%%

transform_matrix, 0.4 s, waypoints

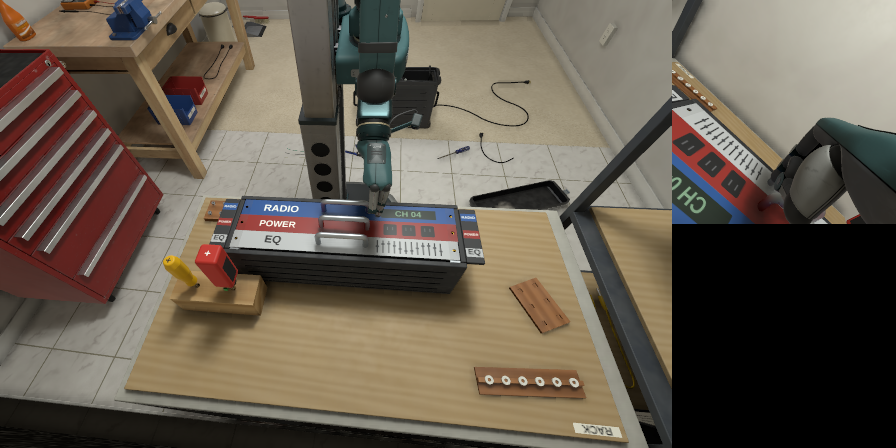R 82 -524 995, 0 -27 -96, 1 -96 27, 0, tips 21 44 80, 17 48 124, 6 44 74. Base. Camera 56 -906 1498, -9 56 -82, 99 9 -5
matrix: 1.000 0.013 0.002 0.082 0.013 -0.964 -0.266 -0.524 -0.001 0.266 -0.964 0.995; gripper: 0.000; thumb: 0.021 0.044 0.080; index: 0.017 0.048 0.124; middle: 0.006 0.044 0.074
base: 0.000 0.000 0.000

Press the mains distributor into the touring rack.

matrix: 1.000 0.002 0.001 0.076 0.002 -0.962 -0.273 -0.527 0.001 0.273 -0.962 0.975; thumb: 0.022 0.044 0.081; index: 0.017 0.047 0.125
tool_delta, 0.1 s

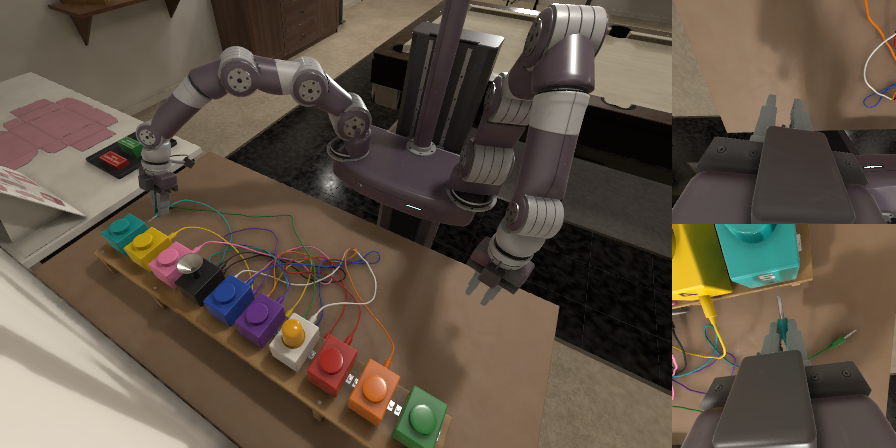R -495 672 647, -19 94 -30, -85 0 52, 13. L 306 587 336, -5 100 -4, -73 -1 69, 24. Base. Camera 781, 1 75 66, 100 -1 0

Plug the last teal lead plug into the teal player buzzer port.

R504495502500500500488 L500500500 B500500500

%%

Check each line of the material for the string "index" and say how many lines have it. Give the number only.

2